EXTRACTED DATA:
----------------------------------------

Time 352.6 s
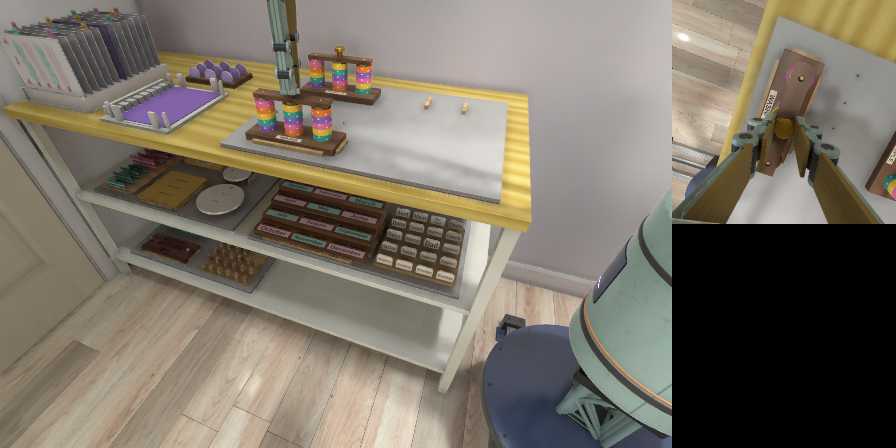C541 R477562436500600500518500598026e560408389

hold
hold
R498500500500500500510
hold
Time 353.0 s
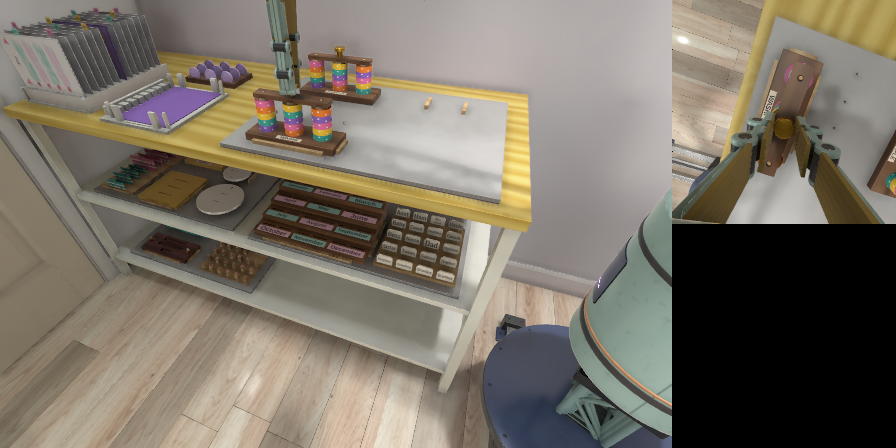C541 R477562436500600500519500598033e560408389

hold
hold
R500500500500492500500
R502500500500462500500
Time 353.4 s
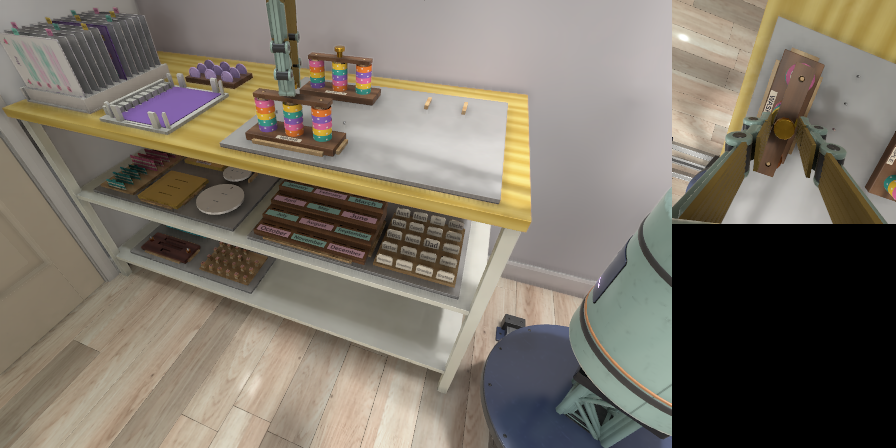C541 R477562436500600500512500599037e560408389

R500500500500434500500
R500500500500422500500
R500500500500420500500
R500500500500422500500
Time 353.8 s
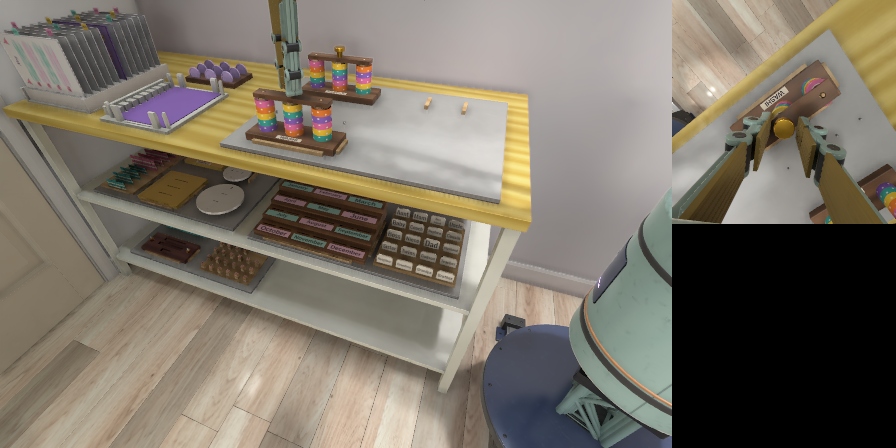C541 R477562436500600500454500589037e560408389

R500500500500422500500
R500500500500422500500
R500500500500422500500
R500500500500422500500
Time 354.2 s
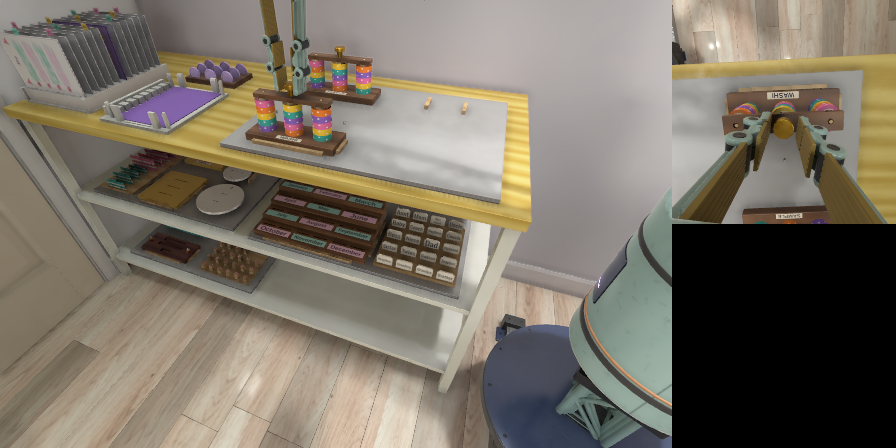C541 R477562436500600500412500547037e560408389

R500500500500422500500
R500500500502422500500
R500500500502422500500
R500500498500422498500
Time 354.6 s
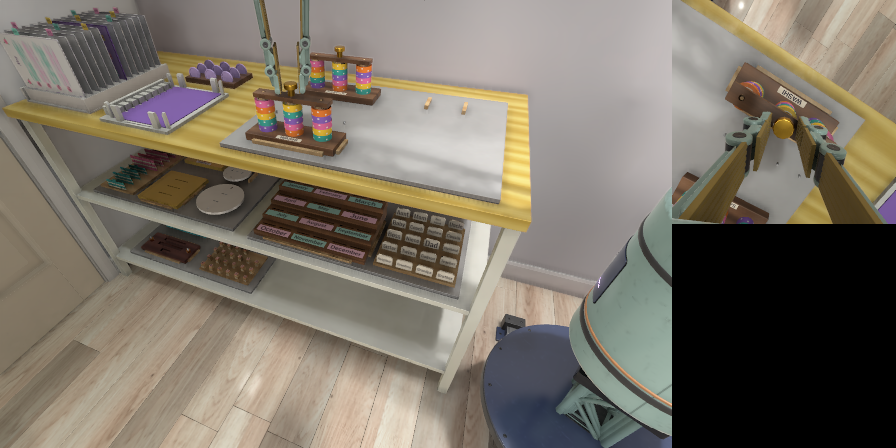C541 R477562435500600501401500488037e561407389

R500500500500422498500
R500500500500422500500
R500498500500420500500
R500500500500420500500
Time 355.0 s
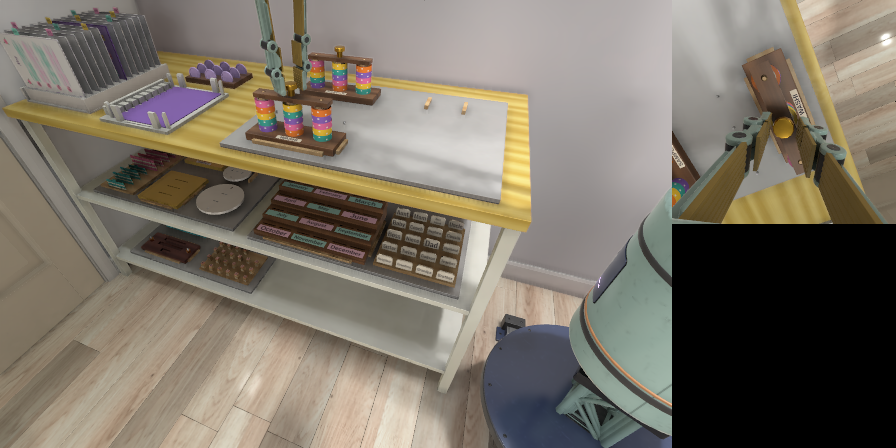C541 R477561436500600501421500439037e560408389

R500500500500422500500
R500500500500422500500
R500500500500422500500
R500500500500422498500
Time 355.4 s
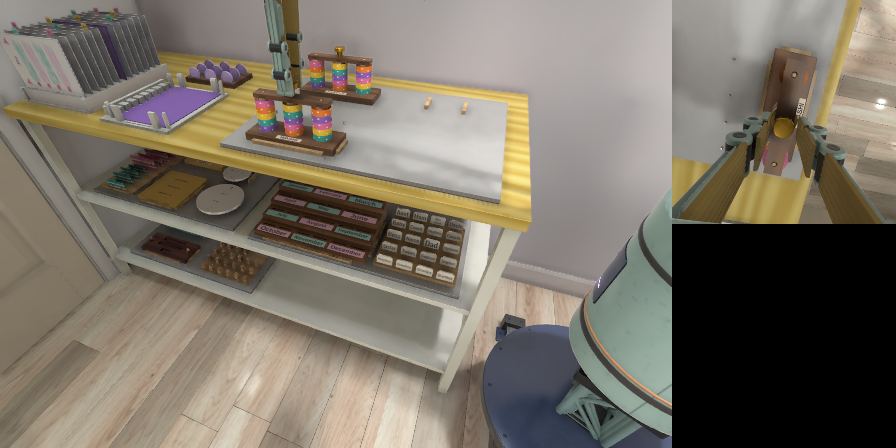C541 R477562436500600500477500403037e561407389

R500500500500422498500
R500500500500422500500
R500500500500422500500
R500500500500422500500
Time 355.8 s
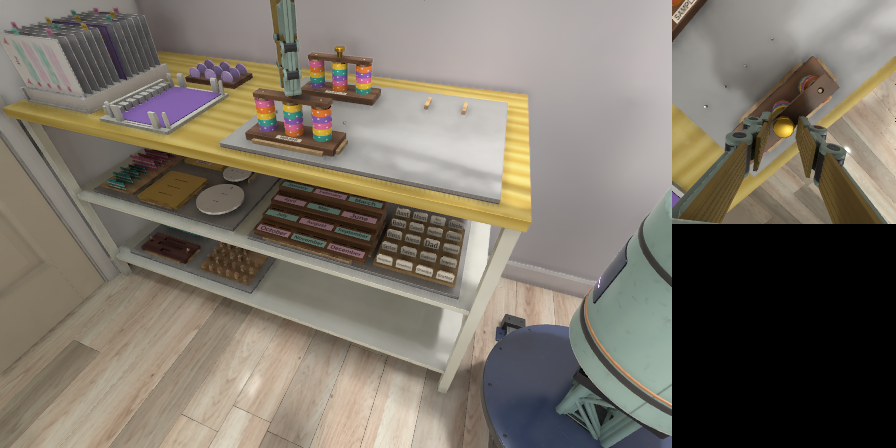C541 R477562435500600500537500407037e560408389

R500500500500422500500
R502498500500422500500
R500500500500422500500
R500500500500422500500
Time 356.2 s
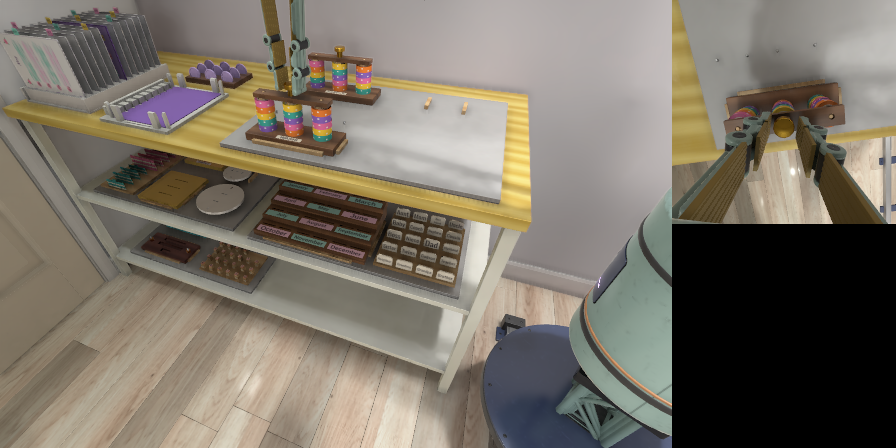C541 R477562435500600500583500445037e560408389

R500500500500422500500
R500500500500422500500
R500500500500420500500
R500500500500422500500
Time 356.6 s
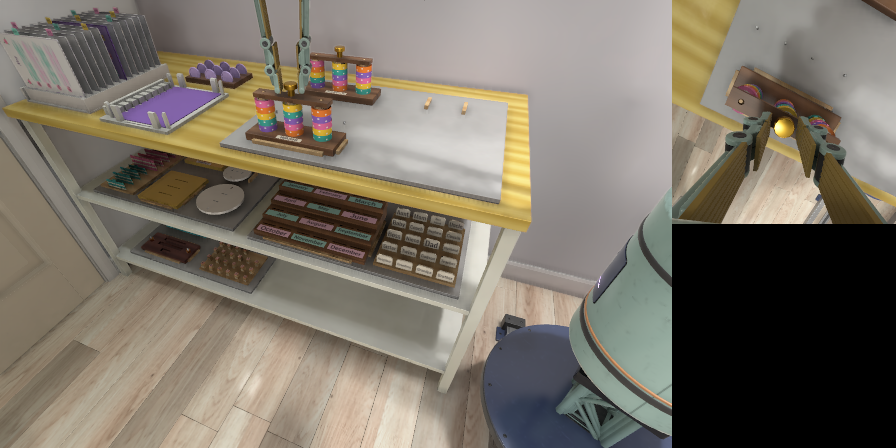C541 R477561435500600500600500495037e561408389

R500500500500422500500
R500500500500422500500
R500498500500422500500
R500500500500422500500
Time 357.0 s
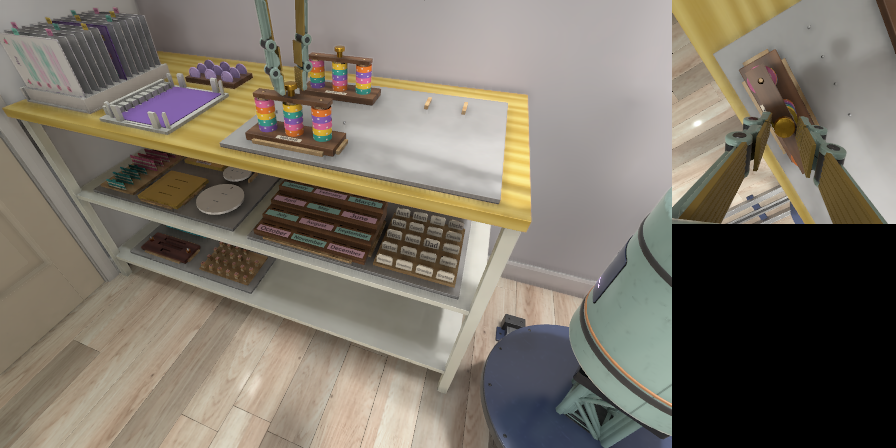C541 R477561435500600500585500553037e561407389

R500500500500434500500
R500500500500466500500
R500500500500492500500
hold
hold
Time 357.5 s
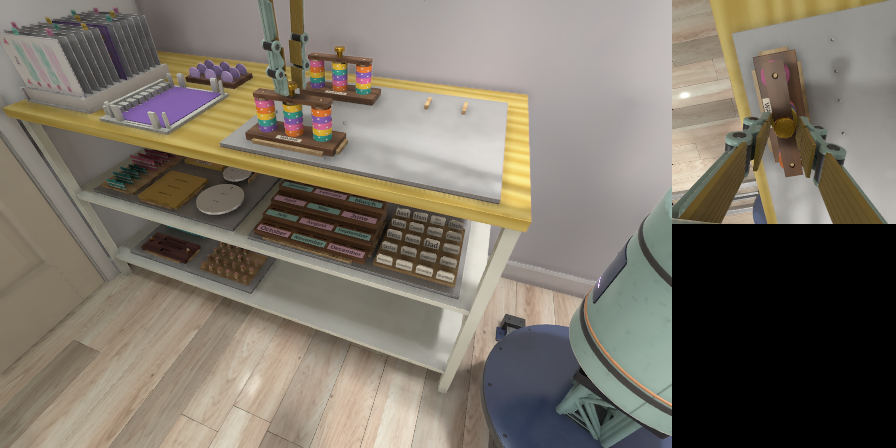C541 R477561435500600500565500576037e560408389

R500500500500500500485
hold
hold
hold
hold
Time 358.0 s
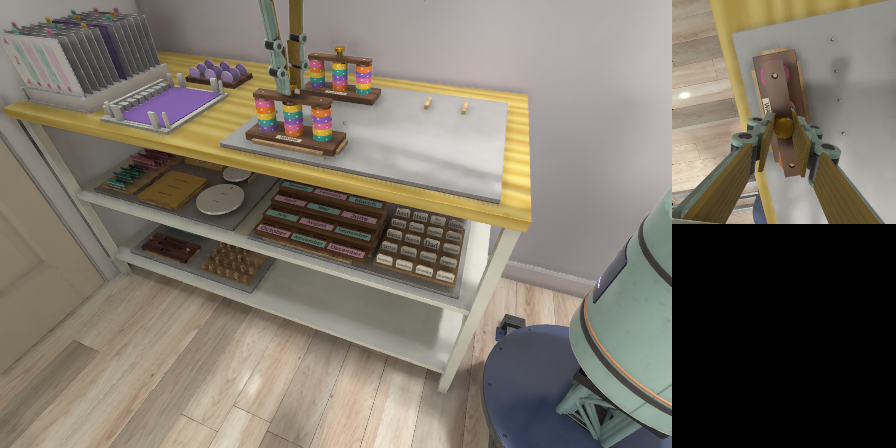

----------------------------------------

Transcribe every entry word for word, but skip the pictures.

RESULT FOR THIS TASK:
Time 352.6 s
C541 R477562436500600500518500598026e560408389

hold
hold
R498500500500500500510
hold
Time 353.0 s
C541 R477562436500600500519500598033e560408389

hold
hold
R500500500500492500500
R502500500500462500500
Time 353.4 s
C541 R477562436500600500512500599037e560408389

R500500500500434500500
R500500500500422500500
R500500500500420500500
R500500500500422500500
Time 353.8 s
C541 R477562436500600500454500589037e560408389

R500500500500422500500
R500500500500422500500
R500500500500422500500
R500500500500422500500
Time 354.2 s
C541 R477562436500600500412500547037e560408389

R500500500500422500500
R500500500502422500500
R500500500502422500500
R500500498500422498500
Time 354.6 s
C541 R477562435500600501401500488037e561407389

R500500500500422498500
R500500500500422500500
R500498500500420500500
R500500500500420500500
Time 355.0 s
C541 R477561436500600501421500439037e560408389

R500500500500422500500
R500500500500422500500
R500500500500422500500
R500500500500422498500
Time 355.4 s
C541 R477562436500600500477500403037e561407389

R500500500500422498500
R500500500500422500500
R500500500500422500500
R500500500500422500500
Time 355.8 s
C541 R477562435500600500537500407037e560408389

R500500500500422500500
R502498500500422500500
R500500500500422500500
R500500500500422500500
Time 356.2 s
C541 R477562435500600500583500445037e560408389

R500500500500422500500
R500500500500422500500
R500500500500420500500
R500500500500422500500
Time 356.6 s
C541 R477561435500600500600500495037e561408389

R500500500500422500500
R500500500500422500500
R500498500500422500500
R500500500500422500500
Time 357.0 s
C541 R477561435500600500585500553037e561407389

R500500500500434500500
R500500500500466500500
R500500500500492500500
hold
hold
Time 357.5 s
C541 R477561435500600500565500576037e560408389

R500500500500500500485
hold
hold
hold
hold
Time 358.0 s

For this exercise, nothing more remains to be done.